Categories
Blog

Bolch, Going to Bat for Fatherlessness

February 17, 2017 by Robert Franklin, Esq, Member, National Board of Directors, National Parents Organization

Smugly wrong. That about describes John Bolch. He writes piece after piece at the site for the Marilyn Stowe blog and all but invariably simply substitutes the most outrageous and inaccurate claims for known reality. Weirdly, it never seems to occur to Bolch that providing some sort of factual support for his opinions might make them more acceptable to his readers. That’s doubly weird given that the man used to practice law. My experience with law practice was that judges and the law itself always demand evidence in support of legal claims and, if a lawyer doesn’t provide any, that lawyer loses the case. I’ll take a wild guess that it’s the same in the U.K. Of course, now that I think about it, maybe that’s why Bolch no longer practices; the whole “producing evidence” thing is clearly beyond him now and maybe it was then too.

In his most recent embarrassment, Bolch both comes out in favor of fatherless kids and informs readers that, really, British courts would never, never discriminate against a father. His first thesis, as I described yesterday, is that divorce is good for everyone, Mom, Dad and the kids. As I said, his reasoning is straight out of the 1960s when we were told that getting out of a bad marriage would make the adults happier and, with happier adults would come happier children.

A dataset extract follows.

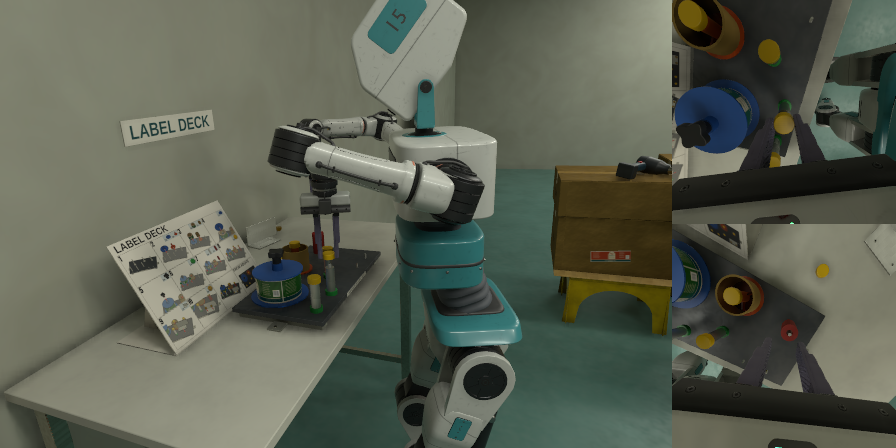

[S]urely, children are more likely to thrive if their parents are able to get on with their lives, rather than being trapped in unhappy relationships?

See what I mean? Bolch is content to make that assertion (apparently because he fervently wishes it to be true) and ignore the reality that divorce and single-parenthood are quite the opposite of what he claims. In fact, they’re bad for everyone. Does he know the poverty rate for single mothers? In the U.S., it’s 40%. Does he grasp the fact that the children of those mothers also live in poverty? Does he understand that poverty is one of the strongest predictors of a wide range of personal deficits including poor mental health, poor education, higher likelihood of crime commission and incarceration and continuing poverty? None of that sounds like “thriving” to me, but apparently it does to Bolch.

Has Bolch heard of Daniel Patrick Moynihan? Does he know that Moynihan predicted dire things for black people in this country due directly to the destruction of the black family and the sidelining of black men in their children’s lives? Does he know that essentially every one of those predictions has come true and often in ways more destructive than even Moynihan imagined?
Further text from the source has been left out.